Secrets in the Sand by Carolyn Brown



            Angel practically choked on the hash-brown patty. “Are you seriously inviting me to go home with you? To Tishomingo—as a house guest in your mother’s home?”

            “Yes, I am.” He nodded. “Or I’ll get you a room at the only motel in town for the rest of your vacation if you’d be more comfortable there. Better yet, we’ve got a guesthouse out by the pool. It’s got two separate rooms with two outside entrances. You can stay in one, and I’ll stay in the other. That way Mom and Tom can have a little bit of privacy in the house. It is their honeymoon, remember?”

            “Can I think about it for a while?” Angel wasn’t going to make a big decision like that on the spur of the moment.

            “Sure. I figure we might get in by tomorrow evening if the rain lets up,” he said.

            Angel called Patty about the time that the office opened. She got voicemail and left a message telling her friend that she was in a world of trouble, that the storm hadn’t blown her and Clancy away, and she’d call again in a couple of days. Then she ran back to the car in the driving rain and hopped into the backseat. By the time Clancy opened the door to his side of the car, she was opening a suitcase, taking out clean underwear, a dry shirt, and pair of shorts, and jerking her wet shirt over her head.

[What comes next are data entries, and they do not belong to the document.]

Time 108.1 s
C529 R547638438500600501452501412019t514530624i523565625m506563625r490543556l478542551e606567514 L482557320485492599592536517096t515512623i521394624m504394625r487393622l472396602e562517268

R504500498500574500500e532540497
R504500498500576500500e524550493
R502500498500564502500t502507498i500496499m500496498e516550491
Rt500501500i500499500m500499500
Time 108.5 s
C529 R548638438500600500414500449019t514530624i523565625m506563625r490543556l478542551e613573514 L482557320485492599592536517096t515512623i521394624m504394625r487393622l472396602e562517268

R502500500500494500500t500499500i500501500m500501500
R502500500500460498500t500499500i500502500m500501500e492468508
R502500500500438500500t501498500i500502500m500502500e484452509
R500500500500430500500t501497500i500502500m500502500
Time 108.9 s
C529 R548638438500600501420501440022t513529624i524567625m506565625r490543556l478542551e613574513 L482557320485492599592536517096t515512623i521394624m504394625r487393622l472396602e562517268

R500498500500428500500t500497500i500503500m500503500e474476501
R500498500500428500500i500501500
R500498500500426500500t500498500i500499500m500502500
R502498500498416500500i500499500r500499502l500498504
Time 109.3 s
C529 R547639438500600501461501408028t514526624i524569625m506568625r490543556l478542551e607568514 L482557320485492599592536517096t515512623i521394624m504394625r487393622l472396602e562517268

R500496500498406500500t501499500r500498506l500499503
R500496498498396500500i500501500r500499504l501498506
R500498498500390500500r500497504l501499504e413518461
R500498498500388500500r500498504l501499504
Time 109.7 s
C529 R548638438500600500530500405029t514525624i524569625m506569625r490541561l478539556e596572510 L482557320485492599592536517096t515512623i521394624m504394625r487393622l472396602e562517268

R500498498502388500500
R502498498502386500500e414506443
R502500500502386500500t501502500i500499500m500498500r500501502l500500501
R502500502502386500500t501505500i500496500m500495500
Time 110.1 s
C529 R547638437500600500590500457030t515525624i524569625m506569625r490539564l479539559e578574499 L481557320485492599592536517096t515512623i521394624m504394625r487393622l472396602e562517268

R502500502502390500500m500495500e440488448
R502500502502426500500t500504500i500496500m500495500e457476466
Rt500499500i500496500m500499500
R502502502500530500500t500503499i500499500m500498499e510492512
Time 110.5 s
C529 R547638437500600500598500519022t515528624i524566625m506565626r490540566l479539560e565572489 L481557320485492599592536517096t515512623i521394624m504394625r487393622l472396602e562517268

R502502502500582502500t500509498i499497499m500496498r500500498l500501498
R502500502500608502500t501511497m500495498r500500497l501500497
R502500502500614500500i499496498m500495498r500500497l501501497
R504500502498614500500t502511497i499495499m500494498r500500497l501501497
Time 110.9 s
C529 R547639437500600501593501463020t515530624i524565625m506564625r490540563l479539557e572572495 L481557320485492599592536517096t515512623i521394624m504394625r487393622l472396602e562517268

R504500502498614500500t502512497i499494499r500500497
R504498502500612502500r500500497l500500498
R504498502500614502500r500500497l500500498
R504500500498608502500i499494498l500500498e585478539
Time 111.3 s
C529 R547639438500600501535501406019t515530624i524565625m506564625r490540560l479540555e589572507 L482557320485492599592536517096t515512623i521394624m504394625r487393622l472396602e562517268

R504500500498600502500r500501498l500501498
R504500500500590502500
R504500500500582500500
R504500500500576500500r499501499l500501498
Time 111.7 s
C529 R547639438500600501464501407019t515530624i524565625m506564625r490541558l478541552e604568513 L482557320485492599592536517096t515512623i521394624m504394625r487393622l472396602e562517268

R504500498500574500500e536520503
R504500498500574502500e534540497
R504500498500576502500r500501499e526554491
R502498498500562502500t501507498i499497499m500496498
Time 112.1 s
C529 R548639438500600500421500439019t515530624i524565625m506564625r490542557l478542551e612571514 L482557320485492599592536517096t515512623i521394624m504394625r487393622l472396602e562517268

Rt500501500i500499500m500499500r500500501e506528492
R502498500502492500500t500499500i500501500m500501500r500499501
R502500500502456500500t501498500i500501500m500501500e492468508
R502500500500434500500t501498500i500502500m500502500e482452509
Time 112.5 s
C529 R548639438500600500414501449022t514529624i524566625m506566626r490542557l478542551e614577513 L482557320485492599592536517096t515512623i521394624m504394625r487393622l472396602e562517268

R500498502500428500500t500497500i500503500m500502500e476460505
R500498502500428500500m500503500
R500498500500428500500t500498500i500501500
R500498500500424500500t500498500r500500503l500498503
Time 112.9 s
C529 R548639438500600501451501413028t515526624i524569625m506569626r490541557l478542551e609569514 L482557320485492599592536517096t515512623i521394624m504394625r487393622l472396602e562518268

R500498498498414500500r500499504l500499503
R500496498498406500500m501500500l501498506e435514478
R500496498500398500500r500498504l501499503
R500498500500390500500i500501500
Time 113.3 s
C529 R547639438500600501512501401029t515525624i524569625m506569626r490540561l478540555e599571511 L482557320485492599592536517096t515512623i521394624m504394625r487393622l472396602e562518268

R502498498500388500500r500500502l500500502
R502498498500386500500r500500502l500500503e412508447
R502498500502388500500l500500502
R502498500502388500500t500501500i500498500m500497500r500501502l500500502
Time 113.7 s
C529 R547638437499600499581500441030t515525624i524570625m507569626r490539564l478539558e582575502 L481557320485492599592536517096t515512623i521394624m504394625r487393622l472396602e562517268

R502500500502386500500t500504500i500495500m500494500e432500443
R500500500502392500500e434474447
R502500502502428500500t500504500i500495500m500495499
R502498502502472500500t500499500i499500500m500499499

            “Keep your eyes on the front window,” she told him when he dove for the front seat. “I’m changing clothes back here, and then I’m crawling over the seat. You can do the same when I’m finished. Unless you’re too damned tall and old to crawl over the seat. Lord, it feels wonderful to wear dry clothes. I’m glad I brought these old sweatpants and this shirt. They’re soft and warm. I may sleep all the way to Oklahoma City in them.”

            “Why do I have to keep my eyes front and center? There are windows all around you in this vehicle,” he reminded her. “Anyone can see inside.”

            She dried her hair with a beach towel and then threw it over the seat. “Want to use this to get the water out of your hair? Anyone would have to press his nose to the window to see inside in all this rain. Then he’d break his neck to cop a peek because I can dress faster than the speed of lightning.” She wiggled into her dry things. “Now”—she shimmied over the seat—“your turn.”

            “You don’t have to keep your eyes on the front.” Clancy opened the door and quickly went from the front to the backseat where he opened his suitcase. “I don’t mind one bit if you turn around and stare at me.”

            “I’ll just look forward,” she declared, but she didn’t tell him she could see him from the chest up in the corner of the rearview mirror.

            He finished dressing, then crawled over the seat with as much agility as she had. “I haven’t been wet like that—”

            “Since early last night, but it didn’t feel the same then, did it?” She finished the sentence for him. “That was voluntary.”

            She curled up in the seat, leaned her head against the window, and fell asleep by the time he had started the car and pulled out into the traffic. When she awoke, she rubbed her eyes and yawned. “What time is it?”

            “After two,” he answered.

            “Look!” She pointed out his window, just missing his nose by an inch in her excitement to show him. “That’s the most beautiful rainbow I’ve ever seen. The colors are so bright. Look at that purple, Clancy!”

            “I can see it, Angel, honest. Want me to stop the car so it won’t get away before you’ve looked your fill?” he asked.

            “Look at the blue. And I can see the whole arch. Do you think there’s a pot of gold at the bottom?” She was so excited that her words came out in a tumble.

            “You’re the one with the hunch power, Angel. What do you think is at the bottom of the arch? A pot of gold or an oil well?” he asked.

            “A motel with hot water and big, fluffy towels,” she answered.

            “Your wish is my command,” he said as he pulled under the awning of the Holiday Inn. “One room or two?” he asked before he got out of the car.

            Her heart screamed one, but her mind knew better. “It doesn’t matter. One if it’s got two beds. Two if they’ve only got a bed in each. I’m not afraid of you, Clancy, but we’re sleeping in separate beds tonight, and that’s a fact.” She crawled out of the car and headed into the motel lobby with him.